Advancement had to be on merit alone…else the Company became an oligarchy, deadly and self-perpetuating.
Shaken, I sat in the dingy little hotel room that was the best the town of Anzio had for me and opened my little Black Book. I thumbed through the fine-printed pages of actuarial tables and turned to the words of Millen Carmody, Chief Underwriter, in the preface. They were the words that had been read to me and the others at our graduation at the Home Office, according to the tradition:
Remember always that the Company serves humanity, not the reverse. The Company’s work is the world’s work. The Company can end, forever, the menace of war and devastation; but it must not substitute a tyranny of its own. Corruption breeds tyrants. Corruption has no place in the Company.
They were glorious words. I read them over again, and stared at the portrait of Underwriter Carmody that was the frontispiece of the handbook. It was a face to inspire trust—wise and human, grave, but with warmth in the wide-spaced eyes.
Millen Carmody was not a man you could doubt. As long as men like him ran the Company—and he was the boss of them all, the Chief Underwriter, the highest position the Company had to offer—there could be no question of favoritism or corruption.
*
After eating, I shaved, cleaned up a little and went back to the clinic.
There was trouble in the air, no question of it. More expediters were in view, scattered around the entrance, a dozen, cautious yards away from the nearest knots of civilians. Cars with no official company markings, but with armor-glass so thick that it seemed yellow, were parked at the corners. And people were everywhere.
People who were quiet. Too quiet. There were some women—but not enough to make the proportion right. And there were no children.
I could almost feel the thrust of their eyes as I entered the clinic.

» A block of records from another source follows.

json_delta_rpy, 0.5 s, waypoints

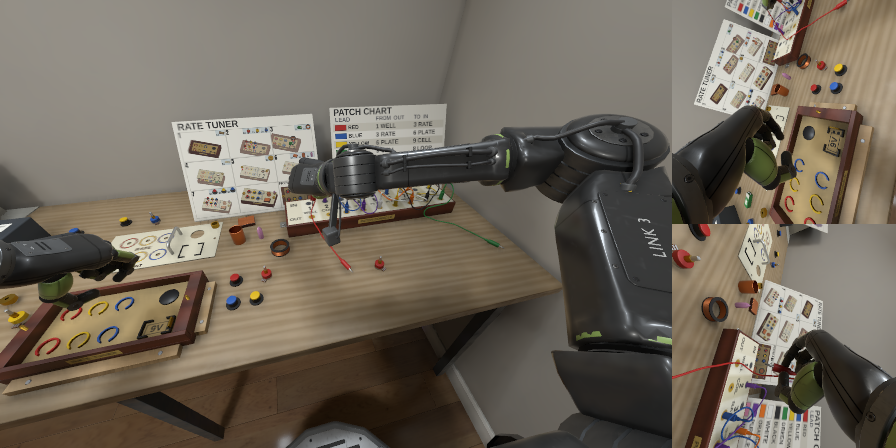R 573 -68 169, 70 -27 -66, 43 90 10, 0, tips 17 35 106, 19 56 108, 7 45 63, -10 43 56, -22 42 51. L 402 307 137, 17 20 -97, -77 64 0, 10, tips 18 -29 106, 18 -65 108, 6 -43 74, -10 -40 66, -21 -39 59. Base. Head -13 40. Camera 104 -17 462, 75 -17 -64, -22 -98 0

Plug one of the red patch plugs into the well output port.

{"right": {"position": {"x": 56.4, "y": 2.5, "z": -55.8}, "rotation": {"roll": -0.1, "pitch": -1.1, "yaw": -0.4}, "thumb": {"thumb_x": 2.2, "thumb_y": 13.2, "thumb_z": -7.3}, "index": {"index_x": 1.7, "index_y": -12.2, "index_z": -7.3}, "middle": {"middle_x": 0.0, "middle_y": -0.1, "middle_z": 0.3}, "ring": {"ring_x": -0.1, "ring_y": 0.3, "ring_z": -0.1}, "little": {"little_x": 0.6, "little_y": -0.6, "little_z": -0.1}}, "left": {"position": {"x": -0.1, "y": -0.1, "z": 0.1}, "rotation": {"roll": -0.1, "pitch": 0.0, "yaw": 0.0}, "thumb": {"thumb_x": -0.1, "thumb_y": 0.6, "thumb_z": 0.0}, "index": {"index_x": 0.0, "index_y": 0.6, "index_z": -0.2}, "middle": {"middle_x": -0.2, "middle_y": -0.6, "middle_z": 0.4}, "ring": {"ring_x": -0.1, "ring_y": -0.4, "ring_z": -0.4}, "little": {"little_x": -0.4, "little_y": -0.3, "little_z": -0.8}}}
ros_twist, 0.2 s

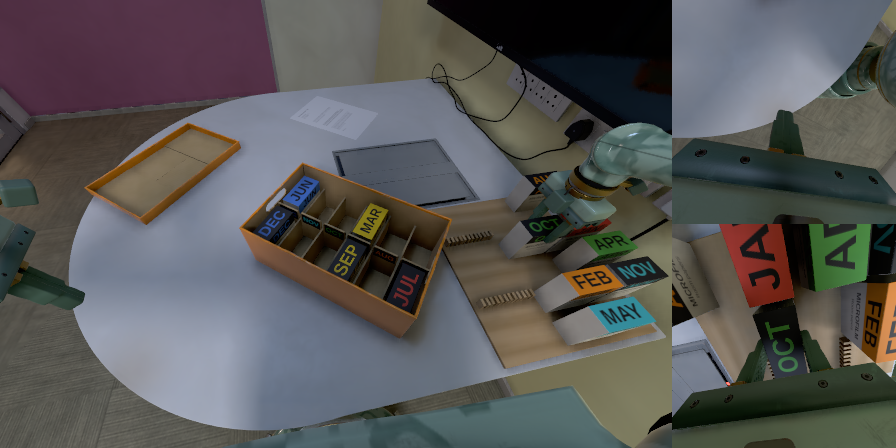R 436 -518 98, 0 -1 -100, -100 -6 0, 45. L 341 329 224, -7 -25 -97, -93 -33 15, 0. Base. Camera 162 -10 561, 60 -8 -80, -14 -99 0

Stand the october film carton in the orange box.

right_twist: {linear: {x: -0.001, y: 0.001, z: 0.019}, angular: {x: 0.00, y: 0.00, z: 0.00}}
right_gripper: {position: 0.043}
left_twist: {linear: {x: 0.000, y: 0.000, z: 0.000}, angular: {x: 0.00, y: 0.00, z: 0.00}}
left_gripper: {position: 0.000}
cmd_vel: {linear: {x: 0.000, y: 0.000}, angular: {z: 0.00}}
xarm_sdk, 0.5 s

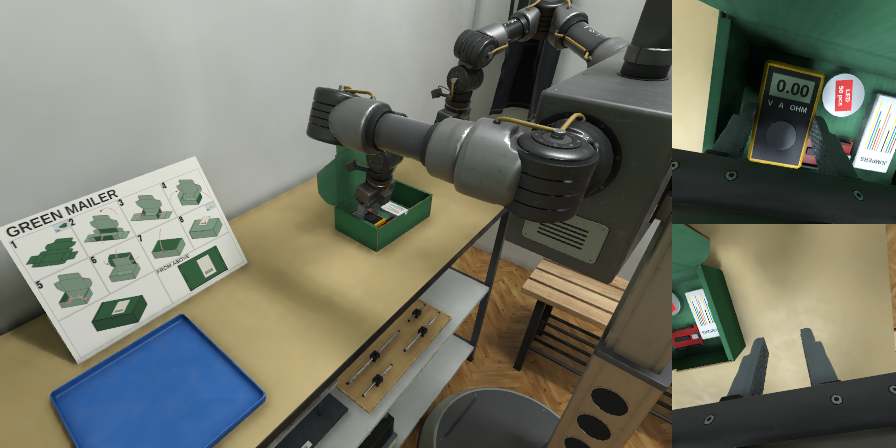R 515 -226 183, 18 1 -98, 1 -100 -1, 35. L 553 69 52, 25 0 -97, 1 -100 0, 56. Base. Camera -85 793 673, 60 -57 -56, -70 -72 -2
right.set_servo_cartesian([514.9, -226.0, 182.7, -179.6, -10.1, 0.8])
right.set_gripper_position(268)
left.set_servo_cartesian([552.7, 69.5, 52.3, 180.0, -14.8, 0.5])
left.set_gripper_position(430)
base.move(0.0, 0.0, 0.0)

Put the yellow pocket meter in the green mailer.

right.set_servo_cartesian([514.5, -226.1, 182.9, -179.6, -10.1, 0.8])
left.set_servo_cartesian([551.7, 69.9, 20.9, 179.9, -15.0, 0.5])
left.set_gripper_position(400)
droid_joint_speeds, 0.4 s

Inside, the aura of strain was even denser. If anything, the place looked more normal than it had earlier; there were more people. The huge waiting room was packed and a dozen sweating clerks were interviewing long lines of persons. But here, as outside, the feeling was wrong; the crowds weren’t noisy enough; they lacked the nervous boisterousness they should have had.
Dr. Lawton looked worried. He greeted me and showed me to a small room near the elevators. There was a cocoon of milky plastic on a wheeled table; I looked closer, and inside the cocoon, recognizable through the clear plastic over the face, was the waxlike body of Luigi Zorchi. The eyes were closed and he was completely still. I would have thought him dead if I had not known he was under the influence of the drugs used in the suspension of life in the vaults.

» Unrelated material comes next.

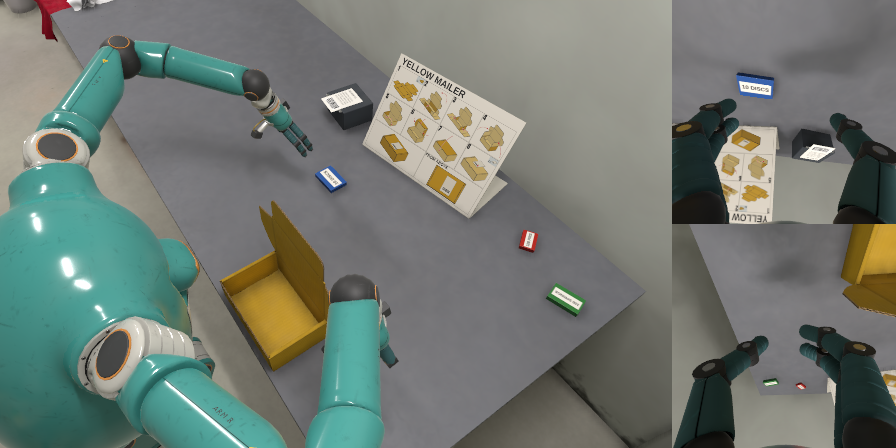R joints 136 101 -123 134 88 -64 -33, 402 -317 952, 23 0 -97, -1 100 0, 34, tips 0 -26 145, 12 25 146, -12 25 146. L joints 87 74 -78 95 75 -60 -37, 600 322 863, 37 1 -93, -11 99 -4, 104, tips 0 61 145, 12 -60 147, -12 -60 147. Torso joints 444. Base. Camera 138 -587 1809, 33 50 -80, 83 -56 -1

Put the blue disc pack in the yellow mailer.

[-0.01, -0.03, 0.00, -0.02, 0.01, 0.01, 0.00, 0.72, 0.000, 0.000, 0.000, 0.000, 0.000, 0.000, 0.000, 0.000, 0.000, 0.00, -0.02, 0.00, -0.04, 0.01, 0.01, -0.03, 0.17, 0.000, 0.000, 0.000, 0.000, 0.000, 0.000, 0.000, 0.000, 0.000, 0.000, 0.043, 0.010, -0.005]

I said: “Am I supposed to identify him or something?”
“We know who he is,” Lawton snorted. “Sign the commitment, that’s all.”
I signed the form he handed me, attesting that Luigi Zorchi, serial number such-and-such, had requested and was being granted immobilization and suspension in lieu of cash medical benefits. They rolled the stretcher-cart away, with its thick foam-plastic sack containing the inanimate Zorchi.
“Anything else?” I asked. Lawton shook his head moodily. “Nothing you can help with. I told Defoe this was going to happen!”
“What?”
He glared at me. “Man, didn’t you just come in through the main entrance? Didn’t you see that mob?”
“Well, I wouldn’t call it a mob,” I began.
“You wouldn’t now,” he broke in. “But you will soon enough. They’re working themselves up. Or maybe they’re waiting for something. But it means trouble, I promise, and I warned Defoe about it. And he just stared at me as if I was some kind of degenerate.”